Toyota erlebte ein ähnliches Debakel und scheiterte mit beiden Hypercars schon im Q1. Kamui Kobayashi kam mit dem #7 TR010 Hybrid (Conway, Kobayashi, De Vries) nicht über P12 hinaus und verpasste den rettenden zehnten Rang um nur drei Hundertstelsekunden. Der in Imola siegreiche #8 Schwester-Toyota musste sich mit Brendon Hartley am Steuer gar mit P16 abfinden. "Wir hatten auf ein etwas besseres Ergebnis gehofft", sagte sein Teamkollege Sebastien Buemi. "Unser Auto ist im Rennen aber viel besser aufgestellt."

LMGT3: Lexus krallt sich nächste Spa-Pole

Lexus hat sich in der LMGT3-Kategorie seine erste Pole Position der Saison gesichert und startet wie im Vorjahr vom ersten Startplatz. WEC-Neueinsteiger Hadrien David führte den #78 Akkodis-Lexus RC F GT3 an die Spitze des Klassements. Der Franzose benötigte 2:16.612 Minuten für seine beste Runde in der Hyperpole-Session und setzte sich mit 0,194 Sekunden vor dem Zweitplatzierten Zach Robichon im #27 Aston Martin Vantage von The Heart of Racing durch.

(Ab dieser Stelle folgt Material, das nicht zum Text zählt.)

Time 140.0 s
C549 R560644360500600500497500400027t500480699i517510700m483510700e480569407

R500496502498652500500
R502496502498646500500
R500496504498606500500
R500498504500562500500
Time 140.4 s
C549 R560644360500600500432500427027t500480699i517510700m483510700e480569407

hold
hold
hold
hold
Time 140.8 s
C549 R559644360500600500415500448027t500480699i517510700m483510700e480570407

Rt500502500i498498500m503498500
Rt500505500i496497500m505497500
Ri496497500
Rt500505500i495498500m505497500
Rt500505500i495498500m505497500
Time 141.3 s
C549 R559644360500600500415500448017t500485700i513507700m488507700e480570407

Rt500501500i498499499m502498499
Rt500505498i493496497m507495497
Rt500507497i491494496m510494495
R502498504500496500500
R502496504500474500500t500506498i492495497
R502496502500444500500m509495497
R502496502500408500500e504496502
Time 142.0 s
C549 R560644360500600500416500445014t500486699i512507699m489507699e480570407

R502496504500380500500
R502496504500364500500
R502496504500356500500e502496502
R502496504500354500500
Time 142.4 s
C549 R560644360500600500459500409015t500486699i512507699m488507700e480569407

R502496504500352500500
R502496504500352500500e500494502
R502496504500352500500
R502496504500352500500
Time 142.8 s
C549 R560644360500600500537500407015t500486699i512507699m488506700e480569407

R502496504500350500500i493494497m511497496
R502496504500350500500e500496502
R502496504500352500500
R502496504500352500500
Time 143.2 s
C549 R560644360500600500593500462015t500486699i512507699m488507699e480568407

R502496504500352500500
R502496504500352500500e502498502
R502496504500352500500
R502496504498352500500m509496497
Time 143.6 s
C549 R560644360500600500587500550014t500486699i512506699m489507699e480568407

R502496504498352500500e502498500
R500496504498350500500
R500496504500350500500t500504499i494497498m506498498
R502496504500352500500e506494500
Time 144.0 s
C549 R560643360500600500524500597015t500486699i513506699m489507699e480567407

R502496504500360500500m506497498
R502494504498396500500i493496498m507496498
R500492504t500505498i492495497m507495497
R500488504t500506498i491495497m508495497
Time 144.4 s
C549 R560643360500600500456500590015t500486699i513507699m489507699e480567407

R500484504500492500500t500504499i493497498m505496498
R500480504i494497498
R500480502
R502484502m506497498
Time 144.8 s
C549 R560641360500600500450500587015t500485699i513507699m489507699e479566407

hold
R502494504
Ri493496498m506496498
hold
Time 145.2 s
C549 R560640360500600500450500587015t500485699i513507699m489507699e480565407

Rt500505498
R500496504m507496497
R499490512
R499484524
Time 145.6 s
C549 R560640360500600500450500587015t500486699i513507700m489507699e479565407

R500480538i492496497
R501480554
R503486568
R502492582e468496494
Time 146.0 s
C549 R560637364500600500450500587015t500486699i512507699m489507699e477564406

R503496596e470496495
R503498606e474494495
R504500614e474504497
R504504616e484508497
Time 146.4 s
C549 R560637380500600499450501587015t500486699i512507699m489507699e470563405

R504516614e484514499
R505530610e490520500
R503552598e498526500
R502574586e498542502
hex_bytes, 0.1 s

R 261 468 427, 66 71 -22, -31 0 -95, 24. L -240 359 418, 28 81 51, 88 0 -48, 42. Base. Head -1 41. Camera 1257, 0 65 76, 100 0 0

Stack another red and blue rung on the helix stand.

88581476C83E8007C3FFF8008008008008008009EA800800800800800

Lexus-Youngster David startet zum zweiten Mal aus der ersten Reihe, nachdem er beim Saisonauftakt in Imola den zweiten Rang erreicht hatte. Hinter dem Drittplatzierten Ben Tuck im Proton-Ford-Mustang folgte mit dem Österreicher Clemens Schmid der zweite Akkodis-Lexus auf P4.

Für die deutschen Vertreter im GT3-Feld gab es wenig Zählbares zu holen. WRT-Pilot Sean Gelael war auf P7 der bestplatzierte BMW-Fahrer, während das in Imola siegreiche Schwesterauto nur auf P17 landete. Rui Andrade führte seinen Iron-Lynx-Mercedes zum achten Startplatz, während der zweite AMG-GT3 nicht über P16 hinauskam.

Von den beiden Manthey-Porsche 911 schaffte es nur die #91 mit Timur Boguslavskiy auf P9 in die Hyperpole - für den Schwester-Neunelfer (P12), der im 3. Training mit technischen Problemen kämpfte, war in Q1 vorzeitig Feierabend. Eine Pleite erlebte auch das neue WEC-Team Garage 59, dessen unter anderem mit Marvin Kirchhöfer und Finn Gehrsitz besetzte McLaren 720 S GT3 beide die Hyperpole verpassten.